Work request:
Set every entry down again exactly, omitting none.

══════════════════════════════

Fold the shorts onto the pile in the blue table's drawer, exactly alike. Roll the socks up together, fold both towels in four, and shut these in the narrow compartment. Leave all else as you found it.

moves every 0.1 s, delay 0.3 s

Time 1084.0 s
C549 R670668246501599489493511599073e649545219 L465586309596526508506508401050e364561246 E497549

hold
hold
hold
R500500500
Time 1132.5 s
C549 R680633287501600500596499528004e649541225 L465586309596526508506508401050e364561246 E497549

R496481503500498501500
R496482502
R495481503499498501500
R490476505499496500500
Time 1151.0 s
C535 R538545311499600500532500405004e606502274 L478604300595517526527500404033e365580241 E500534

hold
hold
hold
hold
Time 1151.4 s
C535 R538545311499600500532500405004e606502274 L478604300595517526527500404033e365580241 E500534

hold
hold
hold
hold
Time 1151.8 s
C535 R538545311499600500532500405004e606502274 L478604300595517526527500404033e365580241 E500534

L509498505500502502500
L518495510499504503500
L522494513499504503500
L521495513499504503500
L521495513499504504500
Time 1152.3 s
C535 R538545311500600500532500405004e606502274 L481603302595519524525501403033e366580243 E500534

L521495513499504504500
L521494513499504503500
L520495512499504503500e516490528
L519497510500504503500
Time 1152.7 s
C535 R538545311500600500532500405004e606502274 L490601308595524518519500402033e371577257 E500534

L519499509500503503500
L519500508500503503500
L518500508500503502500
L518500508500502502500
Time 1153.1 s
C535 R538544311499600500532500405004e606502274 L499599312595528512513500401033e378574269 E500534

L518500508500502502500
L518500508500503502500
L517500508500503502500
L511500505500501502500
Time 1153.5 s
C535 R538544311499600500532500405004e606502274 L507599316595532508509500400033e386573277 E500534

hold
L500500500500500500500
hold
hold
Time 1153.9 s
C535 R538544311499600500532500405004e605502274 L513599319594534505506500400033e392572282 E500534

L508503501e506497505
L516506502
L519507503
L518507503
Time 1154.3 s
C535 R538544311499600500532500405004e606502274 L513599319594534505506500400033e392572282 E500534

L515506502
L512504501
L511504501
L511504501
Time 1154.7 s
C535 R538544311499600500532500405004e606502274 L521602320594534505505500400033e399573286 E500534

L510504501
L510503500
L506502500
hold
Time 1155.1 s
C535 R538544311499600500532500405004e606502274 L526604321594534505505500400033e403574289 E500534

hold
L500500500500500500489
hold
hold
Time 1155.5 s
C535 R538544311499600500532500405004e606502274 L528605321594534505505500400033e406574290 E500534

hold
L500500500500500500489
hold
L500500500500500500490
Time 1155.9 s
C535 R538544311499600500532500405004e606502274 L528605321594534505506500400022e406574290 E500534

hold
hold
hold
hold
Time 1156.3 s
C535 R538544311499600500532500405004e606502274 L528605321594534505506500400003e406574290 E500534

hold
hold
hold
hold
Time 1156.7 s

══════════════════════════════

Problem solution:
Fold the shorts onto the pile in the blue table's drawer, exactly alike. Roll the socks up together, fold both towels in four, and shut these in the narrow compartment. Leave all else as you found it.

moves every 0.1 s, delay 0.3 s

Time 1084.0 s
C549 R670668246501599489493511599073e649545219 L465586309596526508506508401050e364561246 E497549

hold
hold
hold
R500500500
Time 1132.5 s
C549 R680633287501600500596499528004e649541225 L465586309596526508506508401050e364561246 E497549

R496481503500498501500
R496482502
R495481503499498501500
R490476505499496500500
Time 1151.0 s
C535 R538545311499600500532500405004e606502274 L478604300595517526527500404033e365580241 E500534

hold
hold
hold
hold
Time 1151.4 s
C535 R538545311499600500532500405004e606502274 L478604300595517526527500404033e365580241 E500534

hold
hold
hold
hold
Time 1151.8 s
C535 R538545311499600500532500405004e606502274 L478604300595517526527500404033e365580241 E500534

L509498505500502502500
L518495510499504503500
L522494513499504503500
L521495513499504503500
L521495513499504504500
Time 1152.3 s
C535 R538545311500600500532500405004e606502274 L481603302595519524525501403033e366580243 E500534

L521495513499504504500
L521494513499504503500
L520495512499504503500e516490528
L519497510500504503500
Time 1152.7 s
C535 R538545311500600500532500405004e606502274 L490601308595524518519500402033e371577257 E500534

L519499509500503503500
L519500508500503503500
L518500508500503502500
L518500508500502502500
Time 1153.1 s
C535 R538544311499600500532500405004e606502274 L499599312595528512513500401033e378574269 E500534

L518500508500502502500
L518500508500503502500
L517500508500503502500
L511500505500501502500
Time 1153.5 s
C535 R538544311499600500532500405004e606502274 L507599316595532508509500400033e386573277 E500534

hold
L500500500500500500500
hold
hold
Time 1153.9 s
C535 R538544311499600500532500405004e605502274 L513599319594534505506500400033e392572282 E500534

L508503501e506497505
L516506502
L519507503
L518507503
Time 1154.3 s
C535 R538544311499600500532500405004e606502274 L513599319594534505506500400033e392572282 E500534

L515506502
L512504501
L511504501
L511504501
Time 1154.7 s
C535 R538544311499600500532500405004e606502274 L521602320594534505505500400033e399573286 E500534

L510504501
L510503500
L506502500
hold
Time 1155.1 s
C535 R538544311499600500532500405004e606502274 L526604321594534505505500400033e403574289 E500534

hold
L500500500500500500489
hold
hold
Time 1155.5 s
C535 R538544311499600500532500405004e606502274 L528605321594534505505500400033e406574290 E500534

hold
L500500500500500500489
hold
L500500500500500500490
Time 1155.9 s
C535 R538544311499600500532500405004e606502274 L528605321594534505506500400022e406574290 E500534

hold
hold
hold
hold
Time 1156.3 s
C535 R538544311499600500532500405004e606502274 L528605321594534505506500400003e406574290 E500534

hold
hold
hold
hold
Time 1156.7 s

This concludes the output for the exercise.